Another daughter, Laura Droeske of Cuba City, Wis., said she attended many meetings and a retreat but smelled a rat.

After her husband lost his job and she lost a baby, she was looking for direction in her life, she said. The group soothed her and made her feel welcome. Then they began to work on her.

"They told me I was self-centered and questioned what god I was praying to," she said. "They like to nicely insult you. They strip away your self-confidence."

Mission members say such criticism is persecution.

"We are just people getting together to understand God's holy will," said Jan Imhof, 57, of Dubuque.

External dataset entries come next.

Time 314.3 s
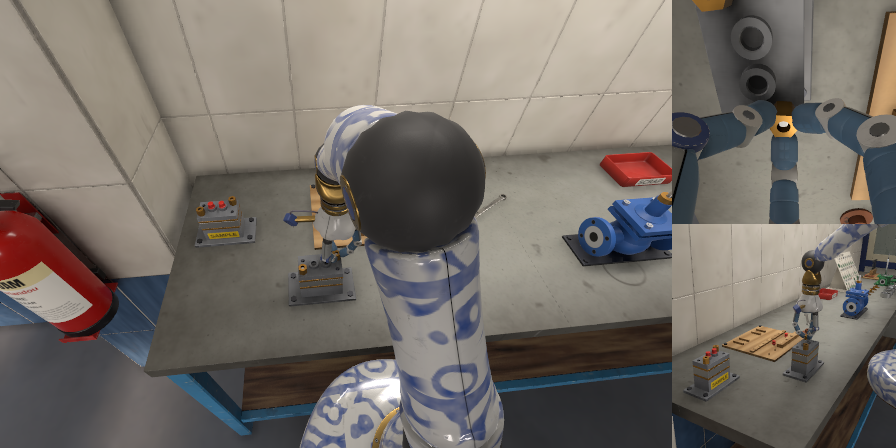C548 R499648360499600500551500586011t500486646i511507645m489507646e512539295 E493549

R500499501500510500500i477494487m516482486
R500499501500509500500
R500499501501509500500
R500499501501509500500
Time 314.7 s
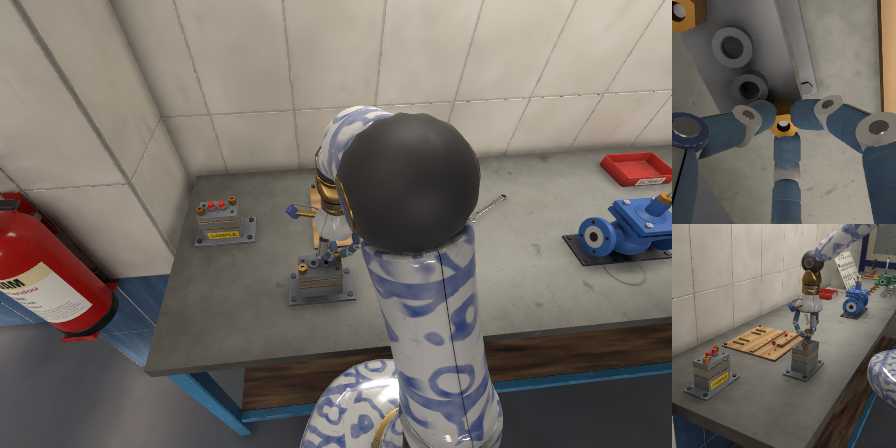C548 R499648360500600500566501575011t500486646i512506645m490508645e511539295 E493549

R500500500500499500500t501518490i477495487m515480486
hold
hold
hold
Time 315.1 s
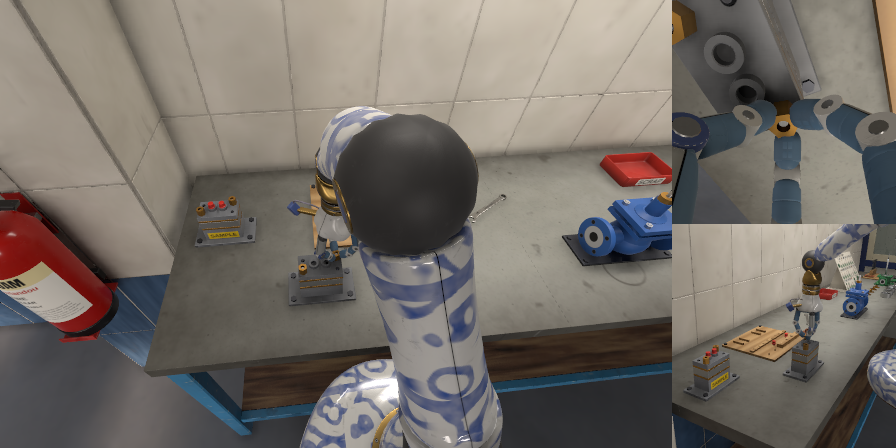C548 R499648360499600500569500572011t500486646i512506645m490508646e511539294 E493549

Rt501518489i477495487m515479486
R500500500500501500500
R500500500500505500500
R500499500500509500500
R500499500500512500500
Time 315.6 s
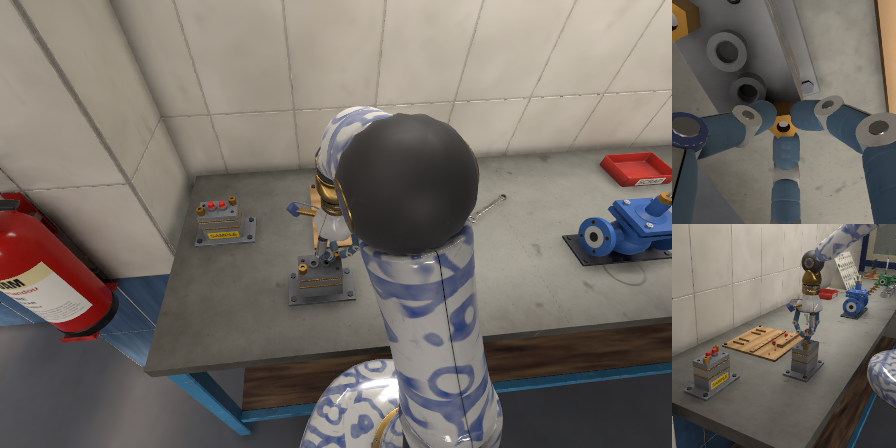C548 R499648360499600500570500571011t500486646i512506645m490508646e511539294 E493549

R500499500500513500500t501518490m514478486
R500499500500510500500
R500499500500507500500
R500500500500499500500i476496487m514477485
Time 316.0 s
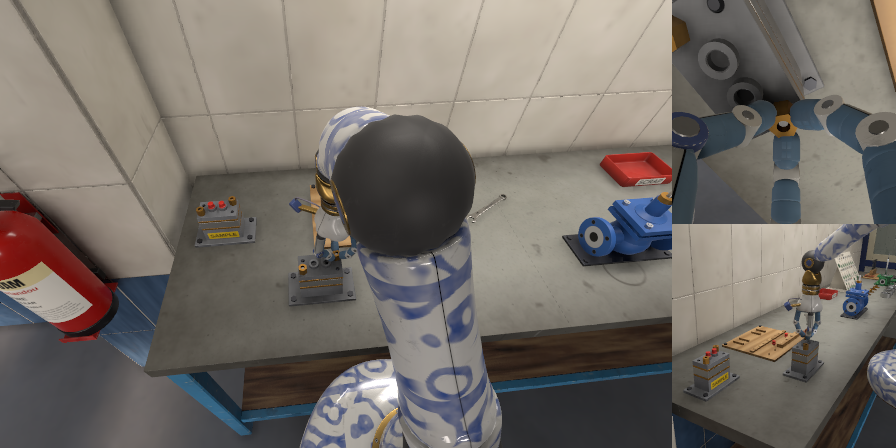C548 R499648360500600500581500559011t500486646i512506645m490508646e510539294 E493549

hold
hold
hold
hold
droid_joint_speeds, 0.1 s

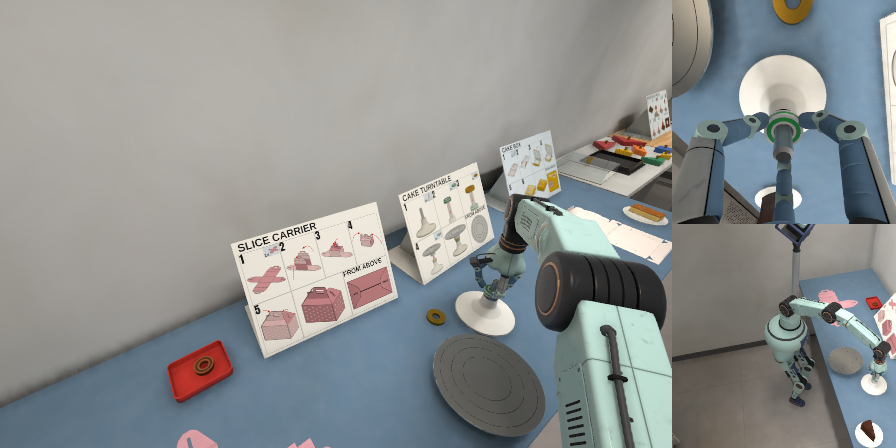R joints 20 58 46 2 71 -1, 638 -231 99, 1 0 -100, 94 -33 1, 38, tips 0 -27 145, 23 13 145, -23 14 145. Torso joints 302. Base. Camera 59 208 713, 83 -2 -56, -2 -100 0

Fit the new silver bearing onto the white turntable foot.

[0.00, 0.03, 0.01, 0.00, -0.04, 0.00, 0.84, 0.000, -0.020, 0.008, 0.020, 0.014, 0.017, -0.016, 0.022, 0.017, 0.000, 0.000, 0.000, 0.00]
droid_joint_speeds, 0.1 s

Members traveled to Rome 2 1/2 years ago, Vogt said, to persuade the Roman Catholic Church to allow them to become an order. He was told that they needed to support themselves financially. That's when they began to acquire rental property in Dubuque.

Vogt said the accusations of cult-like activities are a lie.

"Ashley is an adult and has the free will to lead her own way of life," he said. "She can leave at any time."

In a letter published in Sunday's Dubuque Telegraph Herald attributed to Ashley Fahey, she wrote that her decision was based on her "holy calling" and that her mother and stepfather "feel they have a better place for me than God."

The last time Lora Knott saw her daughter was Aug. 24 when she confronted McDonald and her daughter at the mission's Bellevue farm. She was accompanied by Sister Mary McCauley, pastoral administrator of St. Mary's Catholic Church in McGregor.

"Ashley just looked exhausted, and her voice was monotone," Lora Knott said.

McCauley said she had seen the same change in Ashley, whom she taught her in Catholic confirmation classes and knew as a vibrant, energetic person.

"I saw some red flags with this group," she said. "They emphasize sin and a threatening God. Ashley said she felt this call from God, and if she didn't respond, something terrible was going to happen to her. That's not my God."